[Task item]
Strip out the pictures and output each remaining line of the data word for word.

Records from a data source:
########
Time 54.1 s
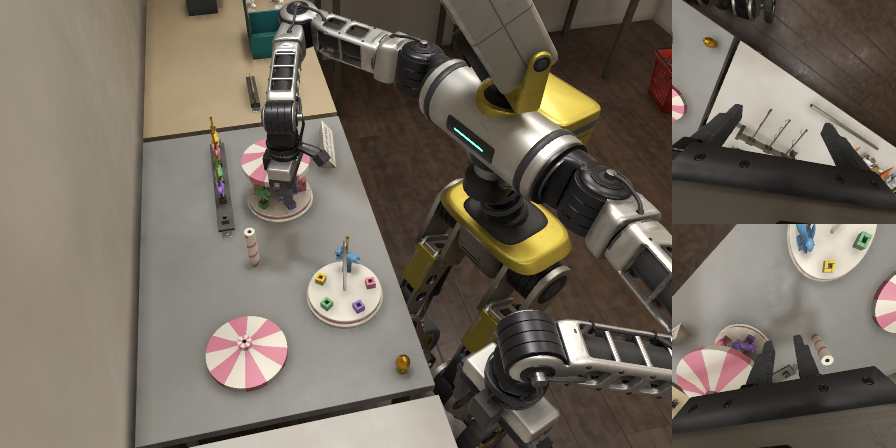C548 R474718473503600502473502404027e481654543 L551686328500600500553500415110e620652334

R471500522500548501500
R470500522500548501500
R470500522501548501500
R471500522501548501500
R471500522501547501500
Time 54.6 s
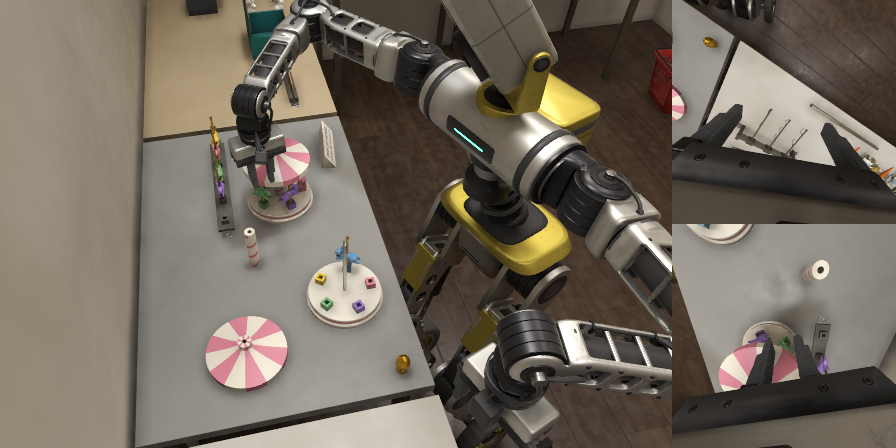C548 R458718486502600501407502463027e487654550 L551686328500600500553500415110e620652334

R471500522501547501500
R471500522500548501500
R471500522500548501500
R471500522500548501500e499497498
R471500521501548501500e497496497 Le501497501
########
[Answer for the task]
Time 54.1 s
C548 R474718473503600502473502404027e481654543 L551686328500600500553500415110e620652334

R471500522500548501500
R470500522500548501500
R470500522501548501500
R471500522501548501500
R471500522501547501500
Time 54.6 s
C548 R458718486502600501407502463027e487654550 L551686328500600500553500415110e620652334

R471500522501547501500
R471500522500548501500
R471500522500548501500
R471500522500548501500e499497498
R471500521501548501500e497496497 Le501497501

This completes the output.